BAR writes are slow with certain machine configurations
Brief summary of the problem:
BAR (DEVICE_LOCAL | HOST_COHERENT
) writes can be excessively slow for certain regions.
Hardware description:
- CPU: Ryzen 7 3700X (Zen 2)
- GPU: Radeon RX 5700 XT (PowerColor Red Devil)
- MB: Gigabyte X570 Aorus Elite
- System Memory: 16GB
System information:
- Distro name and Version: Arch Linux
- Kernel version: 5.15/5.16 tested
- Custom kernel: Arch stock/xanmod-tt/drm-next tested
- AMD official driver version: N/A (issue happens regardless of userland driver implementation)
How to reproduce the issue:
This linked benchmark tests BAR clearing speeds while allocating up to 90% of VRAM (this is hardcoded to 16GB, so manually adjust line 31 to your VRAM size).
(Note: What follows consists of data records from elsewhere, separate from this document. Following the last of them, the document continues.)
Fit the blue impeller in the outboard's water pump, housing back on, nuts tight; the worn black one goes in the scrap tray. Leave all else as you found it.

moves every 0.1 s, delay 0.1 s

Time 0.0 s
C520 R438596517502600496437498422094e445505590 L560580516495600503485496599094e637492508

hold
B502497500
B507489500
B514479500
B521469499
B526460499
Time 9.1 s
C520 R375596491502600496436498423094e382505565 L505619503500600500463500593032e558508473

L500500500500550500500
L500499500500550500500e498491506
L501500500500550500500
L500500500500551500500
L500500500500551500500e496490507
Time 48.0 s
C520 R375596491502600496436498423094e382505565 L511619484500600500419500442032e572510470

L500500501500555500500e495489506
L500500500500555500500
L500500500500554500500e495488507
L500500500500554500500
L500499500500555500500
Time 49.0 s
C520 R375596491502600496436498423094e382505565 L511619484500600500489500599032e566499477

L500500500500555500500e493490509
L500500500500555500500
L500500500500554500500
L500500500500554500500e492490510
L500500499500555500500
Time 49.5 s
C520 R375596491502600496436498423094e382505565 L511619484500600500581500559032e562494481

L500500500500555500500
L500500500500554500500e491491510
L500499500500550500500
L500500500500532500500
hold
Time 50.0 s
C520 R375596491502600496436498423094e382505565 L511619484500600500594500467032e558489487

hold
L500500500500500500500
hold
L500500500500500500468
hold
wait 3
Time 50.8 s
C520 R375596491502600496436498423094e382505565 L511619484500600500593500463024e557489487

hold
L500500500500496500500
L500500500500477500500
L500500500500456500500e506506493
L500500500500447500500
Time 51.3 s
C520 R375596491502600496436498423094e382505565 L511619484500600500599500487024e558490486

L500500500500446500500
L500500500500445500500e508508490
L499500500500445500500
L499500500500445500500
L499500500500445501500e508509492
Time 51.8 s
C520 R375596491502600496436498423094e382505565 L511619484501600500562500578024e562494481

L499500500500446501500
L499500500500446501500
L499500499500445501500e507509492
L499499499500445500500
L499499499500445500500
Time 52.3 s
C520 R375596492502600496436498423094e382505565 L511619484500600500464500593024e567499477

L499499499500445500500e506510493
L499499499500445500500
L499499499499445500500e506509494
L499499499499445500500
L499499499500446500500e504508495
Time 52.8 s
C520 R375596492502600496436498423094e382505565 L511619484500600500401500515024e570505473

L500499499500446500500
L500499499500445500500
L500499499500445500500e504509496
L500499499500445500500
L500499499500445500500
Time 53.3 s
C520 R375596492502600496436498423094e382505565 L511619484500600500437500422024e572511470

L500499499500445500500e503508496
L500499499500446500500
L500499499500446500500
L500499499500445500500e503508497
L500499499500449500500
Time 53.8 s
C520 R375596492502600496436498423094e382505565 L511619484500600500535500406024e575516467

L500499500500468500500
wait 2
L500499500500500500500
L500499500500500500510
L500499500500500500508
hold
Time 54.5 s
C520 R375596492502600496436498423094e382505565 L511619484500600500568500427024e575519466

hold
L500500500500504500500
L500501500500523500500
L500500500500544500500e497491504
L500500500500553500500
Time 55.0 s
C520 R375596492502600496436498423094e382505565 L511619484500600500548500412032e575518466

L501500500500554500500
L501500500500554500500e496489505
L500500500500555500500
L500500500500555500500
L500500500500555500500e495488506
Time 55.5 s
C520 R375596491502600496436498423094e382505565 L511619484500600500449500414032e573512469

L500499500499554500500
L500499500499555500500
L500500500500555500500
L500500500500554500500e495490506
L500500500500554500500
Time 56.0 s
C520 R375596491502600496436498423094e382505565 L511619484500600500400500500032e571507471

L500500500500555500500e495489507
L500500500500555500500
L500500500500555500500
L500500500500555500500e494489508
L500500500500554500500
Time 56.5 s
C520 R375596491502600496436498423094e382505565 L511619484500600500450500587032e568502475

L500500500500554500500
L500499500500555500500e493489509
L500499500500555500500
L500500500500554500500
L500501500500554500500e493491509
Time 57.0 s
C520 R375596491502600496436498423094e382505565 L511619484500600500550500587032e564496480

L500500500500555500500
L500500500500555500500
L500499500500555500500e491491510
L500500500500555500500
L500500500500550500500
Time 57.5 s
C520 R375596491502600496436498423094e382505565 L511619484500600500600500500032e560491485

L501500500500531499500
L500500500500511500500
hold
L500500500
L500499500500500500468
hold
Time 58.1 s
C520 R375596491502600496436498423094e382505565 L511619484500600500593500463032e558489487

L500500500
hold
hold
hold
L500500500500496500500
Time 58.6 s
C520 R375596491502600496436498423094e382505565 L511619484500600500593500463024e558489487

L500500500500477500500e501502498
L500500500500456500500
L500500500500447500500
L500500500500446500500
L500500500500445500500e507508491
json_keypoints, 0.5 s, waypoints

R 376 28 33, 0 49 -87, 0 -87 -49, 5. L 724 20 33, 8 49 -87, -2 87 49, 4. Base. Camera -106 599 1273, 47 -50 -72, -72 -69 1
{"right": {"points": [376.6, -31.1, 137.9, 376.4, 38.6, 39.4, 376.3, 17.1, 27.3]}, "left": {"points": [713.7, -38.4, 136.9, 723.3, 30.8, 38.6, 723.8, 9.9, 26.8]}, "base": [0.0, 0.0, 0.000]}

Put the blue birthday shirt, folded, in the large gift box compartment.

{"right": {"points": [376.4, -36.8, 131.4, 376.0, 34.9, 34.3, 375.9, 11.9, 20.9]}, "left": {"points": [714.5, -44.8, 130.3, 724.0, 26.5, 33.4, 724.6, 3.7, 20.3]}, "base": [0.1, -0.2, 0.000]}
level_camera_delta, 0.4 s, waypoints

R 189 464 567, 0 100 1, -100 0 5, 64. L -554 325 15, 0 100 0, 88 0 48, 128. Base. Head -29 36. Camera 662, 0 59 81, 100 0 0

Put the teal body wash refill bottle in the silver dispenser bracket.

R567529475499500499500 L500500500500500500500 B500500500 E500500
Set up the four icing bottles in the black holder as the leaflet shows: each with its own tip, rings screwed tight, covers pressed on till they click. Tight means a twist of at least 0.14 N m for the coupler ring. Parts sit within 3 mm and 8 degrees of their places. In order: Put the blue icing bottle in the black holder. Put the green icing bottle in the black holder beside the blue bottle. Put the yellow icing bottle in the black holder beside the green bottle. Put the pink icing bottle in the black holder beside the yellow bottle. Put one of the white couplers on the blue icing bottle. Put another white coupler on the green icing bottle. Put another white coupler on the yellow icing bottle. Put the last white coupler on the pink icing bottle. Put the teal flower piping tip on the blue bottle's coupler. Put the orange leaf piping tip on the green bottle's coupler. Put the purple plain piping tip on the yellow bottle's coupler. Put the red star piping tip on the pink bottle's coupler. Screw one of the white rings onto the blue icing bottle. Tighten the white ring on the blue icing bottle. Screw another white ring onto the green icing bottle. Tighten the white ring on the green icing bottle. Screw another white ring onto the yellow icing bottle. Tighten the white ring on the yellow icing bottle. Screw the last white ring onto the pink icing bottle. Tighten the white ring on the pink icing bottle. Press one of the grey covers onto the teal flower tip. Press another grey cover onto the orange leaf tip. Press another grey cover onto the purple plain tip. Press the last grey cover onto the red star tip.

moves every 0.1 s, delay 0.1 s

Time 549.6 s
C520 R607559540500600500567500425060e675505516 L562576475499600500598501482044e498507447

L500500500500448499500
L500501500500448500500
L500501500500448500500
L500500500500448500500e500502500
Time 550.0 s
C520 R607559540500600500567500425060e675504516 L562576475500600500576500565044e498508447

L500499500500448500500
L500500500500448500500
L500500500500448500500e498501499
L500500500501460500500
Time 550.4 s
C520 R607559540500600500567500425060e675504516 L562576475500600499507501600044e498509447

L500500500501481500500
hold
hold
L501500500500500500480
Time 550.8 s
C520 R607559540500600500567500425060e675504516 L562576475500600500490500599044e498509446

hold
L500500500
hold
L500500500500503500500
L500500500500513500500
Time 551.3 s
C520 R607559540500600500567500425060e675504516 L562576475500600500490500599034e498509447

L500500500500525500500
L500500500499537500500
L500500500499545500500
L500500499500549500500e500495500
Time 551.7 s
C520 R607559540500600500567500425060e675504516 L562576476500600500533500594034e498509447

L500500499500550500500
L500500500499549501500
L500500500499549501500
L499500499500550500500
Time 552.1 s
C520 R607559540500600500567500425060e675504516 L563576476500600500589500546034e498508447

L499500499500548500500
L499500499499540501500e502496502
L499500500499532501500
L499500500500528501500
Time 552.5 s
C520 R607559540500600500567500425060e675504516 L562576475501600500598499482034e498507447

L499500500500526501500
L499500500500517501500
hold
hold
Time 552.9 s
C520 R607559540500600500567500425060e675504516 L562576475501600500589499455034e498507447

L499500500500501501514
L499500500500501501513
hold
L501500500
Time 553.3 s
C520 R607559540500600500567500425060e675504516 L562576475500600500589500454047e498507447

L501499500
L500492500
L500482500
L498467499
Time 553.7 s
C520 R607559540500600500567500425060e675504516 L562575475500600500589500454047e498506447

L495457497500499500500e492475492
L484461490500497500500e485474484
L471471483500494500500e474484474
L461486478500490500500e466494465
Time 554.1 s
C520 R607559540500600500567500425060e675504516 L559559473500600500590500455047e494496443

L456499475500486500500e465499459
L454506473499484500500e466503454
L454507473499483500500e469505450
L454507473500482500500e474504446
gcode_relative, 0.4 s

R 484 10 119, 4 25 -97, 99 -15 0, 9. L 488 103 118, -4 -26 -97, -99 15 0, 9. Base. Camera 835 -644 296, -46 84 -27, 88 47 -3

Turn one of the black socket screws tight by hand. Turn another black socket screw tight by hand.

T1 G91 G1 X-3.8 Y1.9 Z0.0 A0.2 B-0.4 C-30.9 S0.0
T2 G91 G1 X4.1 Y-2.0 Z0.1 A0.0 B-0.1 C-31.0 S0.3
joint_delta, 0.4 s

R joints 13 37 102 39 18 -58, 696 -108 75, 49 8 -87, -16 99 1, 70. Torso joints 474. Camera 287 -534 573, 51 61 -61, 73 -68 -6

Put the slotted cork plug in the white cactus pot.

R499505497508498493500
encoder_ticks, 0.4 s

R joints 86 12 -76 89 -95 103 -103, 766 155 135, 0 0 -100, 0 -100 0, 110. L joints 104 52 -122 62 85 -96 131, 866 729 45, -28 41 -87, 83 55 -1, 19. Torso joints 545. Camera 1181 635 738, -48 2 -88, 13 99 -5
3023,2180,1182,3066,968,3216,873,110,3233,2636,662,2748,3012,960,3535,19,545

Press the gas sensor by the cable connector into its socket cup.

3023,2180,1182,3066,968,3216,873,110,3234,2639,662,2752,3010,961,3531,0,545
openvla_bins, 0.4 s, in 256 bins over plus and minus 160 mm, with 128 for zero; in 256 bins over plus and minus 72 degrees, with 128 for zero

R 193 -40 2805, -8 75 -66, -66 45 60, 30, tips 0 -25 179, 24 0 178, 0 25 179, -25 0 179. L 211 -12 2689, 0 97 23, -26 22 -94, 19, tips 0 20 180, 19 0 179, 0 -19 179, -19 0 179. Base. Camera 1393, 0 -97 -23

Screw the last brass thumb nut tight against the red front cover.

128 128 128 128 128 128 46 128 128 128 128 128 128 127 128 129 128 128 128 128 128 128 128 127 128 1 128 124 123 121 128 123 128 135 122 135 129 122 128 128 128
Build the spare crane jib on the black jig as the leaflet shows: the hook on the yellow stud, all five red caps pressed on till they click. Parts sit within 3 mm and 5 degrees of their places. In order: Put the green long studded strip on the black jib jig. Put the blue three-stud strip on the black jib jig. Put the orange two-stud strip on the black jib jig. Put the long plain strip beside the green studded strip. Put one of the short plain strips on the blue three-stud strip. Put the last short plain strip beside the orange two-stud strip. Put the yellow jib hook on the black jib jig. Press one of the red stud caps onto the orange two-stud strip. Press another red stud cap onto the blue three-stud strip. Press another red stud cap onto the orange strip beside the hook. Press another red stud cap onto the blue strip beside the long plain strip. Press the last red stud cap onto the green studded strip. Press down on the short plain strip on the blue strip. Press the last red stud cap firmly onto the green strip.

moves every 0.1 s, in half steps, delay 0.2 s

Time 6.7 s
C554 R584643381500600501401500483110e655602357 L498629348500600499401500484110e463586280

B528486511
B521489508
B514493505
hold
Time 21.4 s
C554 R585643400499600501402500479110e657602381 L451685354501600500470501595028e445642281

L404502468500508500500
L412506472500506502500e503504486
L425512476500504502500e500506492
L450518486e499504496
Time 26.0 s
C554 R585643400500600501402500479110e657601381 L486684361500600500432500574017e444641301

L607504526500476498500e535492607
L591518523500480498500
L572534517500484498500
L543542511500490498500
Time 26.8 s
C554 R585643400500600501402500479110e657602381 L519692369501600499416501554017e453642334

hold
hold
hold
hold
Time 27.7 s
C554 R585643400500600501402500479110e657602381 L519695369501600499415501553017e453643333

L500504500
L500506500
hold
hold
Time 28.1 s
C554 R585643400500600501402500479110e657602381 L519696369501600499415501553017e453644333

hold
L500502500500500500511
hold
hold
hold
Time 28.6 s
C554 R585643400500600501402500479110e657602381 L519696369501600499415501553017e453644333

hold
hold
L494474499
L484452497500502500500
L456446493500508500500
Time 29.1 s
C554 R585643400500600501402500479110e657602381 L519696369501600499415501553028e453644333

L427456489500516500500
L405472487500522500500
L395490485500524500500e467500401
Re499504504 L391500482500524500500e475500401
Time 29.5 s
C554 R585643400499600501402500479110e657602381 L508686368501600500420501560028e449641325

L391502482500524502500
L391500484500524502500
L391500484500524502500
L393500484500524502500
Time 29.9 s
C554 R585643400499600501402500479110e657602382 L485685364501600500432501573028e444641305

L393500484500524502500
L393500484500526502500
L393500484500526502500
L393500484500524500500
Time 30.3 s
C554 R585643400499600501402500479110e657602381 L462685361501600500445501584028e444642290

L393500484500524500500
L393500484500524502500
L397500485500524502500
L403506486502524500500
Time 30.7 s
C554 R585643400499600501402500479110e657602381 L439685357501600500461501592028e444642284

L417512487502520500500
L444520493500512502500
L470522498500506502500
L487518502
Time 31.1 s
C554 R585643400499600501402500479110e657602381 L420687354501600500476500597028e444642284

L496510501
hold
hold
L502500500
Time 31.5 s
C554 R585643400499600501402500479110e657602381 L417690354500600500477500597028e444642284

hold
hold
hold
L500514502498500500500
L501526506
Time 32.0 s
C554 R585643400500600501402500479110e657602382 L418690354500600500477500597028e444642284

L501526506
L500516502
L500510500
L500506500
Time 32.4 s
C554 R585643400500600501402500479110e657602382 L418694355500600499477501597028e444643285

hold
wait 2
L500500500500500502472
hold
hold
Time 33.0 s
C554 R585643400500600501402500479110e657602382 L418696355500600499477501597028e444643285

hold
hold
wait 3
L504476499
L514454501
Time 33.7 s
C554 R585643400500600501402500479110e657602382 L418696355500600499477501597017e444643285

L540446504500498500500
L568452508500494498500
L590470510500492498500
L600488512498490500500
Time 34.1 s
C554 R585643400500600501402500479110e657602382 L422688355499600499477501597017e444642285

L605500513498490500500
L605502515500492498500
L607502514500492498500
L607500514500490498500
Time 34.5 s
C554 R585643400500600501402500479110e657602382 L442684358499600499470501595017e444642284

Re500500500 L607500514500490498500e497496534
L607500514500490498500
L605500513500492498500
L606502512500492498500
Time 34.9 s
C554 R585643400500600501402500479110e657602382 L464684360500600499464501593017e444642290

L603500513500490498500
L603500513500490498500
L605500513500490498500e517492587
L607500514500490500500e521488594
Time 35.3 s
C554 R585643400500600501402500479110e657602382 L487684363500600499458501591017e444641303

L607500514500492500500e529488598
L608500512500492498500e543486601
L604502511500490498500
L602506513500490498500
On my setup, roughly half of the regions can be wiped quickly (~1.5ms), while the remaining shows a behavior that is excessively slow (~20ms).
After a BIOS update, the slow regions improved to ~10ms, but this is still unacceptable performance.
The issue reproduces when both Above 4G decoding and Resizable BAR is enabled in the BIOS.
For me, it goes away when either Resizable BAR is disabled in the BIOS, or I manually patch the kernel to rebind the BAR memory to somewhere else (by patching out this check).
Related issues
Past reports related to poor SAM performance are likely due to this issue. 10x upload time is a reasonable explanation for halved frame rate.
Another user on Discord with X370 and Navi 2 report the same issue but with a different configuration (no reBAR support in BIOS, above 4G enabled, BAR resized by kernel).